3. Line 99, please describe more regarding the information of [the average particle size of the LNP-mRNAs and evaluated their liposomal encapsulation rate] or add a reference.

Response: We thank reviewer for this advice and had add the reference which title is “Are existing standard methods suitable for the evaluation of nanomedicines: some case studies” to determine the average particle size of the LNP-mRNAs in line 105. And also added the item number of the product to evaluated their liposomal encapsulation rate in line106.

4. Line 157, please add a reference after [using a dsRNA residue detection kit], which is not mentioned in the [methods] section.

Response: We thank editor for this meaningful suggestion. We have added the detail information of [dsRNA residue detection kit] – “The dsRNA residues were measured by dsRNA residue detection kit (Vazyme, cat # DD3508-01)” in line 107-108.

5. Figure 2A, please mention the [dose] of the four LNP-mRNA vaccines, just like Table S2.

Response: We thank editor for this comment. We have mentioned the dose of the four LNP-mRNA vaccines in line 202-203. And the sentence is “each mouse was injected intramuscularly in hind legs with 6μg LNP-mRNA/dose”.

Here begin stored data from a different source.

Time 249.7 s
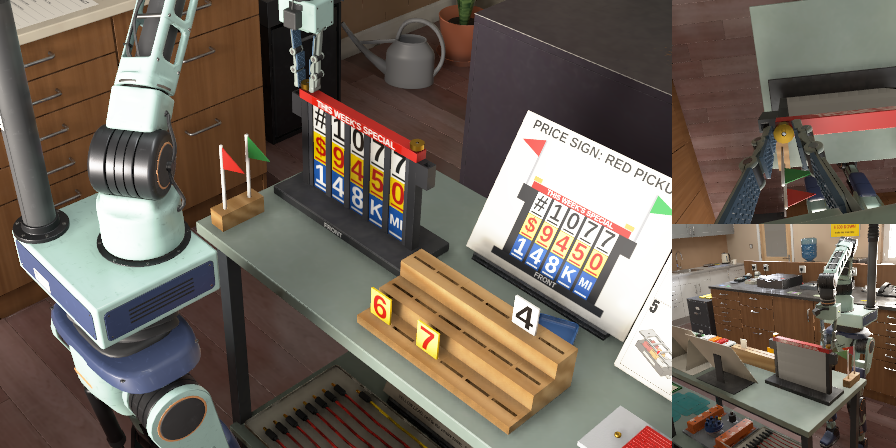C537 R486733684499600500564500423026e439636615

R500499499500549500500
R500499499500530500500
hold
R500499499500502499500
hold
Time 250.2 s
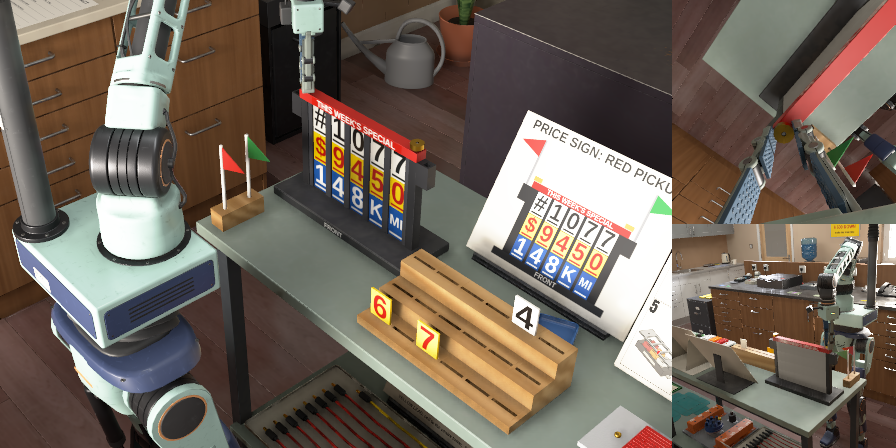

6. Table S2, [[S, M, O, D 6 μg/LNP-mRNA] and [S, M, O, D 1.5 μg/LNP-mRNA]. 6 μg or 1.5 μg for each component or in total?

Response: We thank reviewer for this advice and in Table S2, 6 μg and 1.5 μg all means for each component.

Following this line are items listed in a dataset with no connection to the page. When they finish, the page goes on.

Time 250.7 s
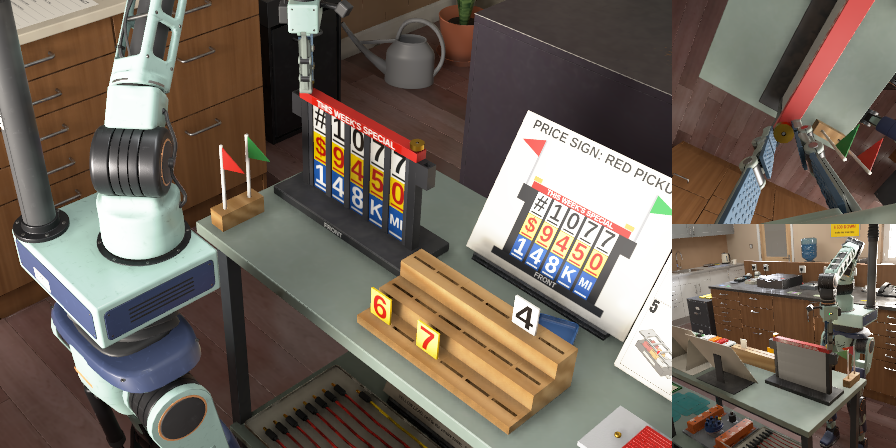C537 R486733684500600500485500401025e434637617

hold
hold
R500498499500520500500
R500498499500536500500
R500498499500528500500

7. Are there any side effects of these four LNP-mRNA vaccines when they were immunized in the mice?

Response: It’s a really good question. It’s very meaningful to assess the side effects mRNA vaccines as continuous severe side effects reported after mRNA vaccine administration in population. In mouse model, we found rare side effects after LNP-mRNA immunization. To be specific, all mice immunized were in good condition with healthy fur, diet, and weight. While it should be noted that we found only one mouse in high dose SMOD group with megalosplenia. We have added the clinical observation in line 180-181.

8. Figure 6, [binding antibody responses] may not be equal to neutralization antibodies. Neutralization tests using authentic viruses should not be possible for these viruses. Are there pseudoviral systems available for these viruses, just like Figures 2 and 4?

Response: We thank reviewer for this critical comment. In this study, we have also attempted to test the pseudo-neutralizing antibodies against OC43, 229E, NL63 and HKU1. However, there is a huge difficulty to develop these methods, because the host receptors are unclear and the host cells need time to be well screened. We will continue to figure out these problems and strive to provide a detailed supplement to these results in the future.

9. Please discuss the possible explanations for the observation in lines 349-355.

Response: We fully agree with reviewer. We had made detail discussion in the revised manuscript in line 367-376.

“Mice were immunized with LNP-mRNAs encoding spike from Omicron, Delta, SARS and MERS. The results showed that immunization with Omicron spike LNP-mRNA or Delta spike LNP-mRNA alone was difficult to induce a high NtAb response against both Omicron and Delta. This is consistent with the results of current reports that pre-Omicron variants, including WT, Alpha, Beta, Delta, possess certain degree of cross-neutralizing activity to each other, and real-world data also showed that the first-generation SARS-2 vaccines targeting ancestral virus was still able to provide effective protection against the Alpha and Beta variants; whereas the Omicron variant, gained more than 30 mutation sites, remains a poor cross-immune response to the pre-Omicron.”

10. Typo errors: [105] in line 128; [CO2] in line 129.

Response: We thank editor for this comment. We have revised it accordingly in 137 and 138.